In Q3’19, IRI created a new, free app for Splunk Enterprise and Enterprise Security users that seamlessly indexes data from any Voracity platform data wrangling or protection job. The app — available on Splunkbase — is the modern successor to the 2016 Voracity add-on to Splunk, and an alternative to using Splunk Universal Forwarder to index the data.
The app functions as an invocation and integration point for the execution and use of different SortCL-compatible jobs and their results; i.e.,
- IRI CoSort data cleansing and transformation
- IRI NextForm data migration and replication
- IRI FieldShield PII discovery and de-identification
- IRI RowGen test data synthesis and population
The app launches these existing jobs — usually created graphically in IRI Workbench, an IDE built on Eclipse — and automatically ingests and indexes the output data from those jobs into Splunk. From there, the data is ready to perform advanced analytics, apply visualizations or execute automated actions in Splunk.
The app works by running any specified IRI job script as a modular input given its specified location. It also accepts and executes additional SortCL command line arguments to the script, such as /WARNINGSON, /STATISTICS, or another named /OUTFILE target. The data flowing to Splunk through the app should be specified in a structured format like CSV, XML or JSON.
Installing the IRI App for Splunk
There are two options to install the IRI app:
- Download the app from Splunkbase and install it via the “install from file” button within your Splunk instance
- Search for “IRI Voracity Data Munging and Masking App for Splunk” and have it installed directly.
Creating Data / Modular Input
The input to Splunk is the output of a Voracity job. The first /OUTFILE target in that job must be set to stdout for the data to be indexed into Splunk. Additional SortCL command line arguments can be specified in a modular input1, including more /OUTFILE= sections that define other targets beyond the data piping into Splunk.
To create a modular input, select the Voracity app from the dropdown menu in the upper-left corner of Splunk. “Inputs” should be the default page of the app. To create an input, select the “Create New Input” button and select the IRI Voracity (SortCL) Job to run, which will produce the input data for Splunk.
Enter a unique name for the data input (without spaces). Set the interval and index location for the data input.
The interval indicates how often the modular input will be run. The modular input involves invoking SortCL from the command line with a specified IRI Job location and any other specified additional command line arguments. The index selector specifies what index the data will be stored in. The IRI Job Location field must be filled with the full path to the IRI job (.*cl file).
Additionally, seven different command line arguments can be added to the Modular Input to be run. These commands include /STATISTICS=, /WARNINGSON, /WARNINGSOFF, /DEBUG, /RC, /MONITOR=, and /OUTFILE=. Background on the SortCL program and its syntax can be found in the CoSort overview booklet.
An extra file path must be specified if a command ends in ‘=’. This field should be left blank if no command is selected or a command that does not end in ‘=’ is selected.
Finally, click the “add” button at the bottom of the dialog. The name of your new input (*.scl job script file) should now be listed in the data inputs table.
Searching the Results
To search the results now available in Splunk, select “Search” from the navbar of the IRI App. Type “Source= “name_of_modular_input_type://modular_input_name”” to search the data indexed by the modular input.

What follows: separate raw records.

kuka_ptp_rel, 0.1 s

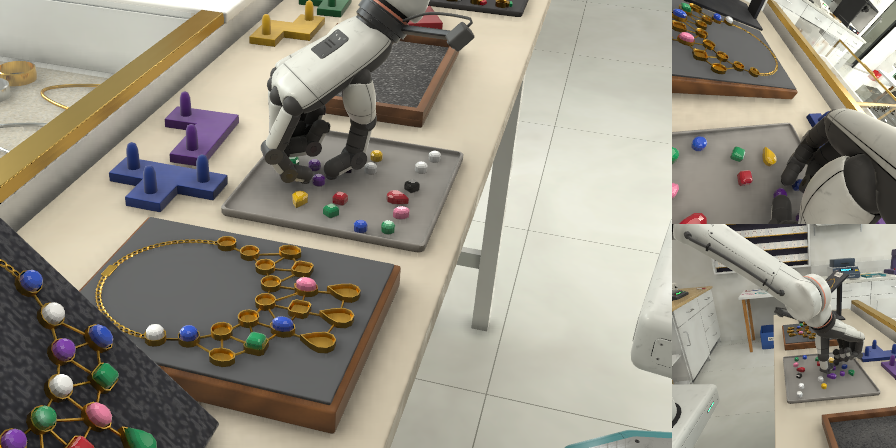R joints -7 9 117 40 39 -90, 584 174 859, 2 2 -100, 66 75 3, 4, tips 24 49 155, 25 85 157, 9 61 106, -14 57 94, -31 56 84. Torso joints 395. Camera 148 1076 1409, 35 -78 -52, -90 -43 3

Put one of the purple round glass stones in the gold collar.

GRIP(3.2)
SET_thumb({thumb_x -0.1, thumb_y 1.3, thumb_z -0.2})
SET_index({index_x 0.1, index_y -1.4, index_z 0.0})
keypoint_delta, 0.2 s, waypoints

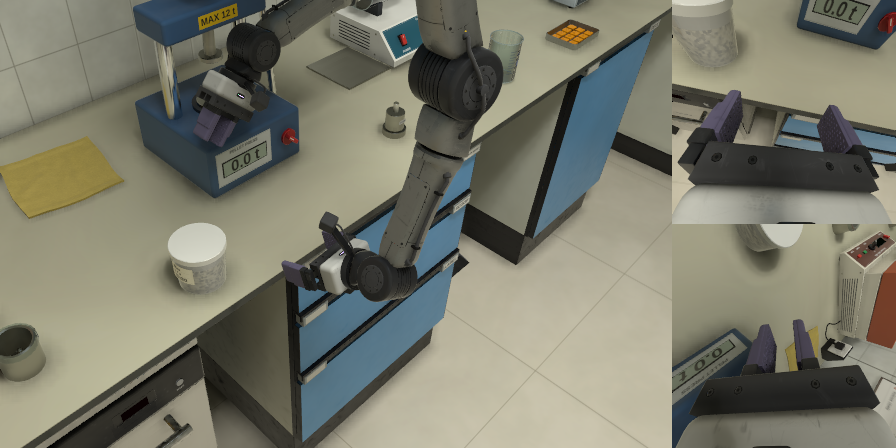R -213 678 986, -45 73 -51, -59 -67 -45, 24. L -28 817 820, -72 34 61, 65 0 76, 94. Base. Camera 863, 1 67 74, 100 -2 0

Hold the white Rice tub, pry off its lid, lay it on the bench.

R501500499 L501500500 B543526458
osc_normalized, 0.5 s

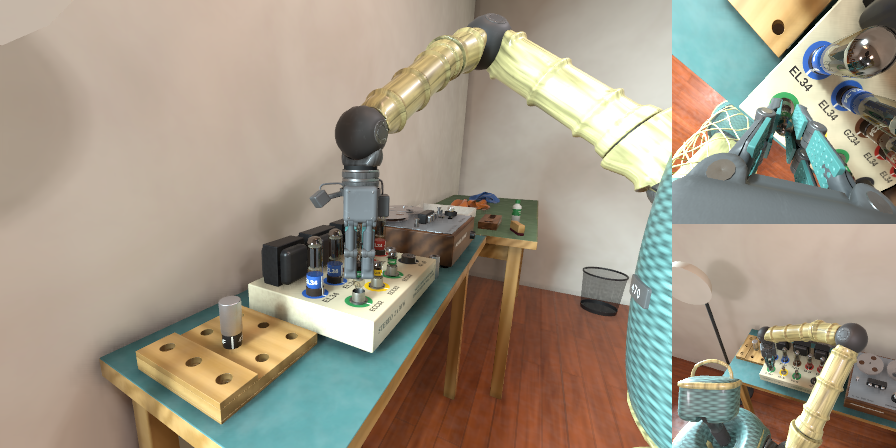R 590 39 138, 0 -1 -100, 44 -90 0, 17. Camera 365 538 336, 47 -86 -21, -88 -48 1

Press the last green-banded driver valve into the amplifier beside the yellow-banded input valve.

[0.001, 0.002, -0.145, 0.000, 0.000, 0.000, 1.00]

This can also be accessed by clicking “Data Summary” and selecting the source from the “Sources” menu. Use Splunk commands such as |stats, |chart, and |timechart to help visualize your data. See this article for a prior example.
Visualizing the Results
Here is an example of U.S. president data from 1900 onward sorted in a simple CoSort SortCL job, and then indexed and visualized by Splunk:
Actioning the Results
In addition to visual analytics, you can also utilize the Adaptive Response Framework in Splunk Enterprise Security, or a playbook in Splunk Phantom, to take action on production or log data prepared in Voracity across a wide range of industries and applications.
Examples would be wrangling customer transactions for Splunk to flag for promotion and pricing decisions, and MQTT or Kafka fed sensor data aggregated (and anonymized) by Voracity for Splunk to use in diagnostic or preventive alerts.
Contact firstname.lastname@example.org if you would like help building out data preparation, presentation, and prescriptive scenarios using Voracity and Splunk.
- Modular input is a way to get data into Splunk. The IRI Voracity Data Munging and Masking App for Splunk uses modular inputs to get data produced by SortCL jobs into Splunk. In this modular input, an App user can specify things like the location of the SortCL job, additional SortCL commands, and the time interval to run the modular input.